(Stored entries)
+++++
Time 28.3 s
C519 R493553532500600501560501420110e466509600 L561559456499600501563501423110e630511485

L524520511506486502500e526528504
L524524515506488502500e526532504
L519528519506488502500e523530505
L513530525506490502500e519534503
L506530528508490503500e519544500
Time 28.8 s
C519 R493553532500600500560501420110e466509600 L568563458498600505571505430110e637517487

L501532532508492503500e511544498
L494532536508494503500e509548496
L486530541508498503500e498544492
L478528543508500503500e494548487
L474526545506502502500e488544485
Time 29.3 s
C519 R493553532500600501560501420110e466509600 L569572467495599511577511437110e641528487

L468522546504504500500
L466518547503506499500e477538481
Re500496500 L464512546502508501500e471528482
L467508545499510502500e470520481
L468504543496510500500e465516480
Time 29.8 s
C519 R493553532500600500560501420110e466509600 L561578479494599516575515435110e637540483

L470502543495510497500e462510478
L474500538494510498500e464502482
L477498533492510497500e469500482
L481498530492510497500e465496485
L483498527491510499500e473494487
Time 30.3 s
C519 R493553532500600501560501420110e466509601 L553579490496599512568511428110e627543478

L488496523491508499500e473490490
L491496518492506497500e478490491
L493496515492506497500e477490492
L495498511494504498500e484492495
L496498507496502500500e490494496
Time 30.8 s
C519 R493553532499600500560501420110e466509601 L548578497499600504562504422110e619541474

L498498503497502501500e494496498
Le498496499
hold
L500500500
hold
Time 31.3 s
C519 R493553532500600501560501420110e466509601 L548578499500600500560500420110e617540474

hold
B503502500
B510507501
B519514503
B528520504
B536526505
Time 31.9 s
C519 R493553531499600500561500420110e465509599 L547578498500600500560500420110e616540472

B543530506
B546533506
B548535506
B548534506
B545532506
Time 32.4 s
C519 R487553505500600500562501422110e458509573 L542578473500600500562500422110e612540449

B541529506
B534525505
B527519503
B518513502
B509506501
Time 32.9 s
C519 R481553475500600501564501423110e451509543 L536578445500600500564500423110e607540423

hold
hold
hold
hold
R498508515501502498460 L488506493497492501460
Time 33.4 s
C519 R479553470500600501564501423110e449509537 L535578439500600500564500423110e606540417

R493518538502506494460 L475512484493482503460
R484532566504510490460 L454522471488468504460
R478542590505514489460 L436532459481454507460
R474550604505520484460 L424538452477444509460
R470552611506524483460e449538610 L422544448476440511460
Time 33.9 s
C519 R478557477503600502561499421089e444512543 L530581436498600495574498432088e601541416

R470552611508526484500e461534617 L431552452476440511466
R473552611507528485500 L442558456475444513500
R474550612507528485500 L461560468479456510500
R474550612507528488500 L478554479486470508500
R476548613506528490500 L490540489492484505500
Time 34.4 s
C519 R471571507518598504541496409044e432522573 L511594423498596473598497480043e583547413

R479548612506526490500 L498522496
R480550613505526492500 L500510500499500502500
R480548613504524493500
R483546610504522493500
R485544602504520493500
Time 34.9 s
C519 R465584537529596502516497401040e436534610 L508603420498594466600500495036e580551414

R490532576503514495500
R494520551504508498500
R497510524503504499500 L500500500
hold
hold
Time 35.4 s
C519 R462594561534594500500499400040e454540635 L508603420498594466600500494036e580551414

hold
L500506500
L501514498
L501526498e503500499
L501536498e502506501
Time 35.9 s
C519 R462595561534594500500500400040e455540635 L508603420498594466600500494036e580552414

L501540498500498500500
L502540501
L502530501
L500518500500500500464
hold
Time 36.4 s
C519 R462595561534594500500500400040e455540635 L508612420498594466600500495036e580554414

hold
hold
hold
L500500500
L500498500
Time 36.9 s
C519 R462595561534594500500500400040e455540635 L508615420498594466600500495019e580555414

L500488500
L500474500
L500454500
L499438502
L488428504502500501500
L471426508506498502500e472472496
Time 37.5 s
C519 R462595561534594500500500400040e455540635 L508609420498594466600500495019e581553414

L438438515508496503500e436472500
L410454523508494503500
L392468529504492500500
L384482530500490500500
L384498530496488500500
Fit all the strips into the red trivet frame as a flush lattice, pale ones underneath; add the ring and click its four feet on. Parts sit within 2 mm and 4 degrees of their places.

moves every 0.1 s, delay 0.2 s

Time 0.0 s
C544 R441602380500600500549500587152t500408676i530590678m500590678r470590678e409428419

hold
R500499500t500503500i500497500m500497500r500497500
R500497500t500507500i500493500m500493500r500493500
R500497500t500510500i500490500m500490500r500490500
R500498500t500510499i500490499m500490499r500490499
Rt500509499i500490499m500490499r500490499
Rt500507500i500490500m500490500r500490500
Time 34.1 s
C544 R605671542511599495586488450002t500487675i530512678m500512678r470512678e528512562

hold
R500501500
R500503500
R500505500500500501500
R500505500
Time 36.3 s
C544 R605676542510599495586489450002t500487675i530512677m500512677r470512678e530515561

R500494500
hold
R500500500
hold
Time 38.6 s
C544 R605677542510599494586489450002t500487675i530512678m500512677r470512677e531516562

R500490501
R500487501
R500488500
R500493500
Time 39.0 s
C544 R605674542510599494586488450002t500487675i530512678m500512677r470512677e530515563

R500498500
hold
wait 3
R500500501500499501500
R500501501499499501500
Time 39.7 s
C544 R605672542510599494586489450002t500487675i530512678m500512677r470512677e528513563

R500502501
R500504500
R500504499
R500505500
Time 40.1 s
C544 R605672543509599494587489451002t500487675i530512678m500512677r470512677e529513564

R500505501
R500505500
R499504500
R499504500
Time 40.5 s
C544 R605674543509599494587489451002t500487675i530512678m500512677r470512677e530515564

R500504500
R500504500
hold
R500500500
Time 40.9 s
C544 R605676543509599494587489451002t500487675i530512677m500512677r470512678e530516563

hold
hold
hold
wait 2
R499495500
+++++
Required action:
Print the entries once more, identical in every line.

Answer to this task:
Time 28.3 s
C519 R493553532500600501560501420110e466509600 L561559456499600501563501423110e630511485

L524520511506486502500e526528504
L524524515506488502500e526532504
L519528519506488502500e523530505
L513530525506490502500e519534503
L506530528508490503500e519544500
Time 28.8 s
C519 R493553532500600500560501420110e466509600 L568563458498600505571505430110e637517487

L501532532508492503500e511544498
L494532536508494503500e509548496
L486530541508498503500e498544492
L478528543508500503500e494548487
L474526545506502502500e488544485
Time 29.3 s
C519 R493553532500600501560501420110e466509600 L569572467495599511577511437110e641528487

L468522546504504500500
L466518547503506499500e477538481
Re500496500 L464512546502508501500e471528482
L467508545499510502500e470520481
L468504543496510500500e465516480
Time 29.8 s
C519 R493553532500600500560501420110e466509600 L561578479494599516575515435110e637540483

L470502543495510497500e462510478
L474500538494510498500e464502482
L477498533492510497500e469500482
L481498530492510497500e465496485
L483498527491510499500e473494487
Time 30.3 s
C519 R493553532500600501560501420110e466509601 L553579490496599512568511428110e627543478

L488496523491508499500e473490490
L491496518492506497500e478490491
L493496515492506497500e477490492
L495498511494504498500e484492495
L496498507496502500500e490494496
Time 30.8 s
C519 R493553532499600500560501420110e466509601 L548578497499600504562504422110e619541474

L498498503497502501500e494496498
Le498496499
hold
L500500500
hold
Time 31.3 s
C519 R493553532500600501560501420110e466509601 L548578499500600500560500420110e617540474

hold
B503502500
B510507501
B519514503
B528520504
B536526505
Time 31.9 s
C519 R493553531499600500561500420110e465509599 L547578498500600500560500420110e616540472

B543530506
B546533506
B548535506
B548534506
B545532506
Time 32.4 s
C519 R487553505500600500562501422110e458509573 L542578473500600500562500422110e612540449

B541529506
B534525505
B527519503
B518513502
B509506501
Time 32.9 s
C519 R481553475500600501564501423110e451509543 L536578445500600500564500423110e607540423

hold
hold
hold
hold
R498508515501502498460 L488506493497492501460
Time 33.4 s
C519 R479553470500600501564501423110e449509537 L535578439500600500564500423110e606540417

R493518538502506494460 L475512484493482503460
R484532566504510490460 L454522471488468504460
R478542590505514489460 L436532459481454507460
R474550604505520484460 L424538452477444509460
R470552611506524483460e449538610 L422544448476440511460
Time 33.9 s
C519 R478557477503600502561499421089e444512543 L530581436498600495574498432088e601541416

R470552611508526484500e461534617 L431552452476440511466
R473552611507528485500 L442558456475444513500
R474550612507528485500 L461560468479456510500
R474550612507528488500 L478554479486470508500
R476548613506528490500 L490540489492484505500
Time 34.4 s
C519 R471571507518598504541496409044e432522573 L511594423498596473598497480043e583547413

R479548612506526490500 L498522496
R480550613505526492500 L500510500499500502500
R480548613504524493500
R483546610504522493500
R485544602504520493500
Time 34.9 s
C519 R465584537529596502516497401040e436534610 L508603420498594466600500495036e580551414

R490532576503514495500
R494520551504508498500
R497510524503504499500 L500500500
hold
hold
Time 35.4 s
C519 R462594561534594500500499400040e454540635 L508603420498594466600500494036e580551414

hold
L500506500
L501514498
L501526498e503500499
L501536498e502506501
Time 35.9 s
C519 R462595561534594500500500400040e455540635 L508603420498594466600500494036e580552414

L501540498500498500500
L502540501
L502530501
L500518500500500500464
hold
Time 36.4 s
C519 R462595561534594500500500400040e455540635 L508612420498594466600500495036e580554414

hold
hold
hold
L500500500
L500498500
Time 36.9 s
C519 R462595561534594500500500400040e455540635 L508615420498594466600500495019e580555414

L500488500
L500474500
L500454500
L499438502
L488428504502500501500
L471426508506498502500e472472496
Time 37.5 s
C519 R462595561534594500500500400040e455540635 L508609420498594466600500495019e581553414

L438438515508496503500e436472500
L410454523508494503500
L392468529504492500500
L384482530500490500500
L384498530496488500500
Fit all the strips into the red trivet frame as a flush lattice, pale ones underneath; add the ring and click its four feet on. Parts sit within 2 mm and 4 degrees of their places.

moves every 0.1 s, delay 0.2 s

Time 0.0 s
C544 R441602380500600500549500587152t500408676i530590678m500590678r470590678e409428419

hold
R500499500t500503500i500497500m500497500r500497500
R500497500t500507500i500493500m500493500r500493500
R500497500t500510500i500490500m500490500r500490500
R500498500t500510499i500490499m500490499r500490499
Rt500509499i500490499m500490499r500490499
Rt500507500i500490500m500490500r500490500
Time 34.1 s
C544 R605671542511599495586488450002t500487675i530512678m500512678r470512678e528512562

hold
R500501500
R500503500
R500505500500500501500
R500505500
Time 36.3 s
C544 R605676542510599495586489450002t500487675i530512677m500512677r470512678e530515561

R500494500
hold
R500500500
hold
Time 38.6 s
C544 R605677542510599494586489450002t500487675i530512678m500512677r470512677e531516562

R500490501
R500487501
R500488500
R500493500
Time 39.0 s
C544 R605674542510599494586488450002t500487675i530512678m500512677r470512677e530515563

R500498500
hold
wait 3
R500500501500499501500
R500501501499499501500
Time 39.7 s
C544 R605672542510599494586489450002t500487675i530512678m500512677r470512677e528513563

R500502501
R500504500
R500504499
R500505500
Time 40.1 s
C544 R605672543509599494587489451002t500487675i530512678m500512677r470512677e529513564

R500505501
R500505500
R499504500
R499504500
Time 40.5 s
C544 R605674543509599494587489451002t500487675i530512678m500512677r470512677e530515564

R500504500
R500504500
hold
R500500500
Time 40.9 s
C544 R605676543509599494587489451002t500487675i530512677m500512677r470512678e530516563

hold
hold
hold
wait 2
R499495500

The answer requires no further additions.